5. The method of claim 4 wherein said phase transfer catalysts are selected from the group consisting of is selected from the group consisting essentially of onium salts, crown ethers, open chain polyethers, and mixtures thereof.
6. The process of claim 4 wherein said onium salts are selected from the group consisting of quaternary ammonium hydroxides, quaternary ammonium halides, quaternary ammonium hydrogen sulfates and mixtures thereof.
7. The process of claim 6 wherein said phase transfer catalyst is selected from polyethylene glycol, tetrabutylammonium hydroxide, cetyltrimethylammonium bromide, and tetrabutylphosphonium, tributylmethyl ammonium, methyltrioctyl ammonium and methyltricapryl ammonium salts, and mixtures thereof.

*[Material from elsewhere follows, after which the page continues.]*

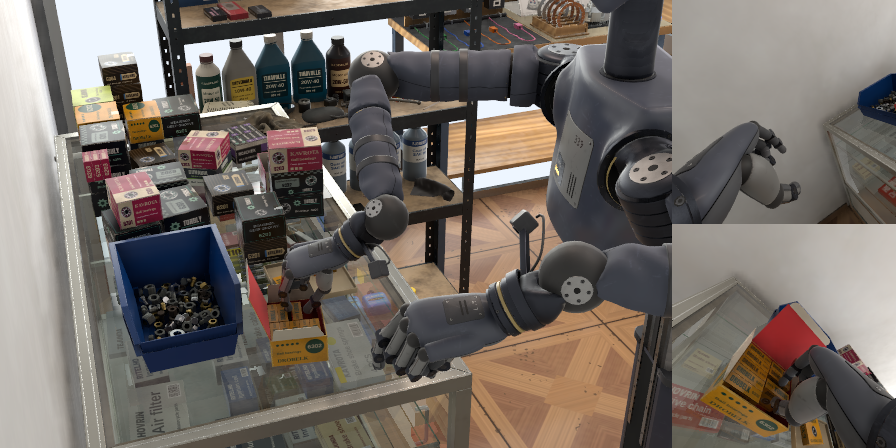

8. The process of claim 4 wherein said base is selected from the group consisting of sodium hydroxide, potassium hydroxide, ammonium hydroxide, sodium carbonate, potassium carbonate, and mixtures thereof.
9. The process of claim 4 wherein said phase transfer catalyst is added in amounts of about 0.01 to about 10 wt. % of said extractant.
10. The process of claim 9 wherein said base is added in amounts of up to about 50 wt % of said extractant.
11. The process of claim 4 wherein at least about 70% of the mercaptan reversion sulfur compounds are removed.
12. The process of claim 1 wherein said cracked naphtha is selected from the group consisting essentially of cat naphtha, coker naphtha, steam cracked naphtha and mixtures thereof.
13. The process of claim 1 wherein step (b) comprises catalytic decomposition using a catalytically effective amount of a phase transfer catalyst or an aqueous solution of a catalytically effective amount of a basic phase transfer catalyst to remove said mercaptans from said first naphtha product, wherein the phase transfer catalyst is selected from the group consisting of onium salts, crown others, open chain polyethers, and mixtures thereof.